UN Commission: Russia Committed Crimes Against Humanity by Forcibly Deporting Ukrainian Children
Key Takeaways
- UN commission concluded deportation and forcible transfer of Ukrainian children are crimes against humanity
- Russian authorities forcibly deported thousands of Ukrainian children to Russia, Kyiv estimates nearly 20,000
- The commission found enforced disappearances, obstruction of returns, and alleged high-level Russian involvement, including Putin
Commission's core finding
A United Nations independent inquiry has concluded that Russian authorities committed crimes against humanity by deporting and forcibly transferring Ukrainian children and by causing enforced disappearances, according to the commission’s report published in Geneva.

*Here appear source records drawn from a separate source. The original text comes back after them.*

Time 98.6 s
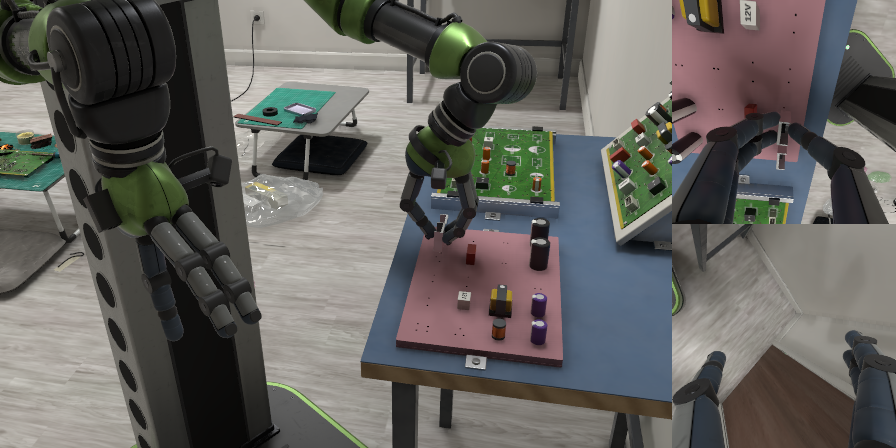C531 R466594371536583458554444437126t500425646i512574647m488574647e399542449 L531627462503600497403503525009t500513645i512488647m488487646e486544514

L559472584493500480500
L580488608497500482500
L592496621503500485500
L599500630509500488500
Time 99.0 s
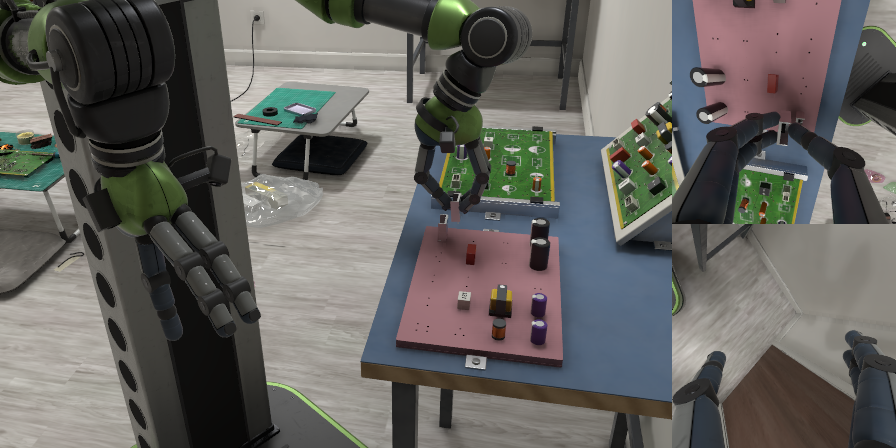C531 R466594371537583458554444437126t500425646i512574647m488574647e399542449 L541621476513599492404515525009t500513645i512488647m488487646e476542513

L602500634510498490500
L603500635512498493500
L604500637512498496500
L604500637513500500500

“- Published The deportation and forcible transfer of Ukrainian children to Russia constitutes a crime against humanity and a war crime, the UN has said”
The commission—created by the UN Human Rights Council in 2022 to investigate violations linked to the war—stated that its evidence led it to that conclusion and described the actions in those terms.

Multiple outlets reporting on the report cite the commission’s language and its central finding that the measures against children meet the threshold of crimes against humanity.
Scale and returns
The commission confirmed 1,205 individual expulsion or transfer cases while concluding that thousands more children were deported or transferred from occupied areas;
Ukrainian authorities say nearly 20,000 children have been taken by force since the invasion began.

Investigators also reported that roughly 80% of the children in the cases they examined have not returned, highlighting the scale and persistence of the separations.
State policy and methods
The inquiry found that the transfers were not ad hoc evacuations but reflected a policy implemented at senior state levels to prevent returns, and it identified direct involvement by President Vladimir Putin in the entities carrying out that policy.
““The evidence collected leads the commission to conclude that the Russian authorities have committed crimes against humanity, namely deportation and forcible transfer, as well as the enforced disappearance of children,” announces the Independent International Commission of Inquiry on Ukraine in a statement accompanying the publication of a report in Geneva”
Investigators said adoptions and long-term placements were prioritized, relatives were often not informed of children’s whereabouts, and organized returns were obstructed—practices the commission linked to deliberate state design.
Legal findings
Legally, the commission said the measures violated international humanitarian law and international human rights law and were not guided by the best interests of the child; investigators also characterized the unjustified delay of repatriation as a war crime in the cases examined.
The International Criminal Court previously issued an arrest warrant in 2023 accusing Vladimir Putin of illegal deportation of children, and the commission’s findings reinforce international legal scrutiny.
Responses and implications
Russia has defended moving some children as measures to protect them from hostilities, but the commission said evacuations must be temporary and justified by imperative health or security reasons—standards it found unmet in many cases.
“A United Nations (UN) commission of inquiry has accused Russia of committing "crimes against humanity" by forcibly deporting thousands of Ukrainian children to Russia and obstructing their return, in a report published Tuesday, March 10”
The report will be presented at the UN Human Rights Council in Geneva; the issue remains politically sensitive, features in peace negotiations, and Moscow has not cooperated with the commission, which the inquiry noted as a complicating factor for access and verification.